瀧倍溪合上門,提著幽幽燭光的羊皮燈籠,拾級而下。來幕住在五行宮外藏書樓籠閣,距離自己的臥室有些路,需繞過一個半山頭。一截沒有亭台樓閣遮蔽的山頭,不知從何時開始,何處而來一顆種子,現如今已經似模似樣,儼然一株小樹。瀧倍溪攀著冰冷的岩壁,聽著山中簌簌作響的風聲,走在熟悉的山路上。
四年來,她每天除了和大家一起練習,還要來來幕處學習。頭先,覺得來幕給她看的一些心經,以為不外是加一門關於儀態的課程。教育的是如何呼吸、調理周天、戒躁戒躁、浮沉自若。慢慢的,她發現讀完心經,整個人的神經會放鬆。體內的五行之力不覺平衡了,鮮有出現失控的狀態。
繞到宿舍的岔路口,她走向了另一條距離宿舍越來越遠的歧路。

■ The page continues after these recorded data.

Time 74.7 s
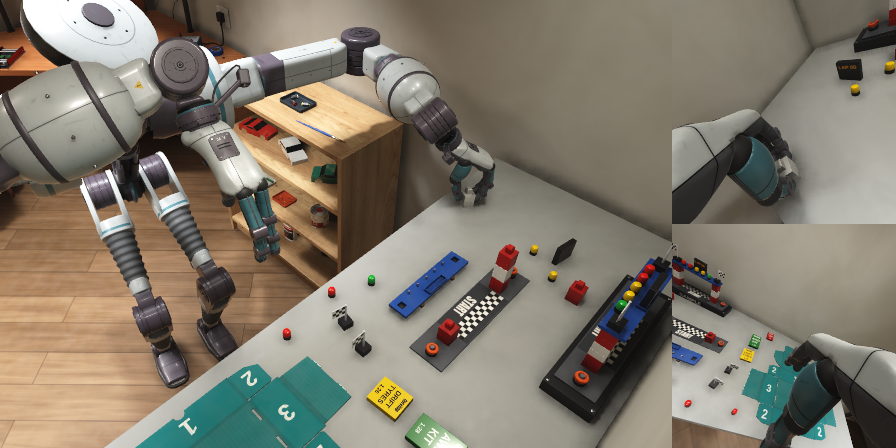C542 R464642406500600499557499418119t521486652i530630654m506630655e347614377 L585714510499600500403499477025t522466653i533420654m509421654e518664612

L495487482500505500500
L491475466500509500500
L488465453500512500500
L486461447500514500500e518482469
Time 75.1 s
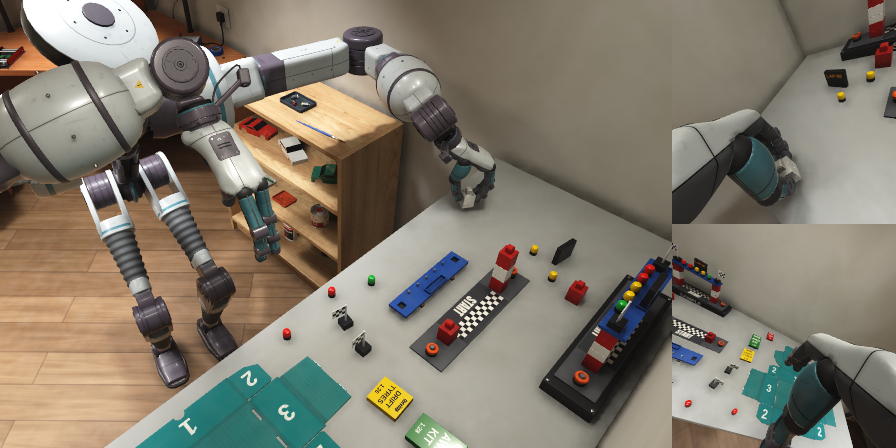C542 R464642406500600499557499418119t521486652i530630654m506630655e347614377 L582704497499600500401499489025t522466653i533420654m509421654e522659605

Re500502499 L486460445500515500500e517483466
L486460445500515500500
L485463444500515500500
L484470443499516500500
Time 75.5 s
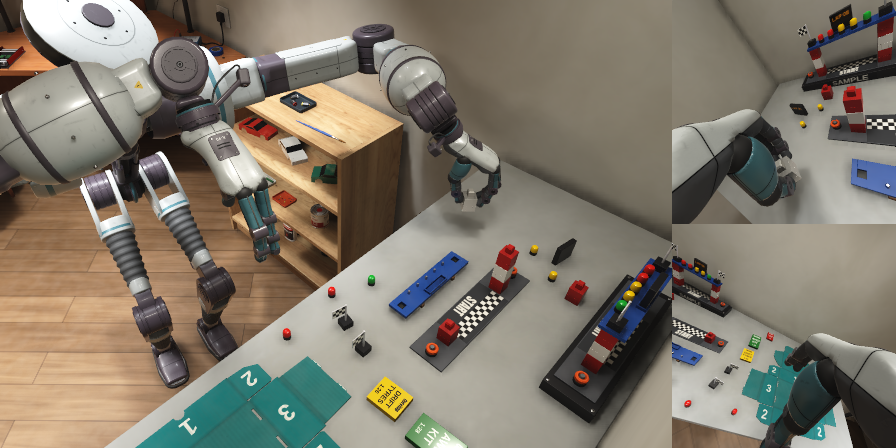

每每回宿舍的時候,能聽到不遠處的落葉飛花的聲響,今夜,她竟鬼使神差的來到了這裏。自她走那條夜路的那一夜起,她便聽到了一種悶雷似的撞擊聲響。這個聲音年複一年的出現,逐漸清朗,逐漸婉轉,現如今若不是耳尖如她,常人已經聽不到了。
漆黑如墨的夜空,沒有星辰,沒有明月,偶有幾隻烏鵲發出鳴叫聲。一個矯若遊龍的人影,左手持著銀色的長劍,如魚得水一般靈動恣意。敏捷、迅速、利落、幹淨,足下生風,手腕靈活的舞劍,卻不失劍身刺透山石的力度。拔出長劍,山石之上隻有一個核桃大小的窟窿眼,周遭沒有一絲裂紋。
站在暗處的瀧倍溪,不禁拍掌叫好。那人收劍,負手踱步而來,站在她的麵前,頭也不抬的與她擦肩而過。
“付岑寂,你沒看到我嗎?”瀧倍溪沉不住氣,扭著頭,盯著那一襲瀟瀟灑灑的背影。
付岑寂走開數步,直著身子,說道,“你躲在暗處,偷看我練劍,按萬臨城外的規矩,是要刺瞎雙眼的。我不與你計較,你反倒質問我?”
瀧倍溪不以為然,小跑追到他,吃力的與他並肩而行。從他的右邊,溜到左邊,盯著那隻左手,說道,“誒,付岑寂,四年來,你一直在這裏練劍嗎?”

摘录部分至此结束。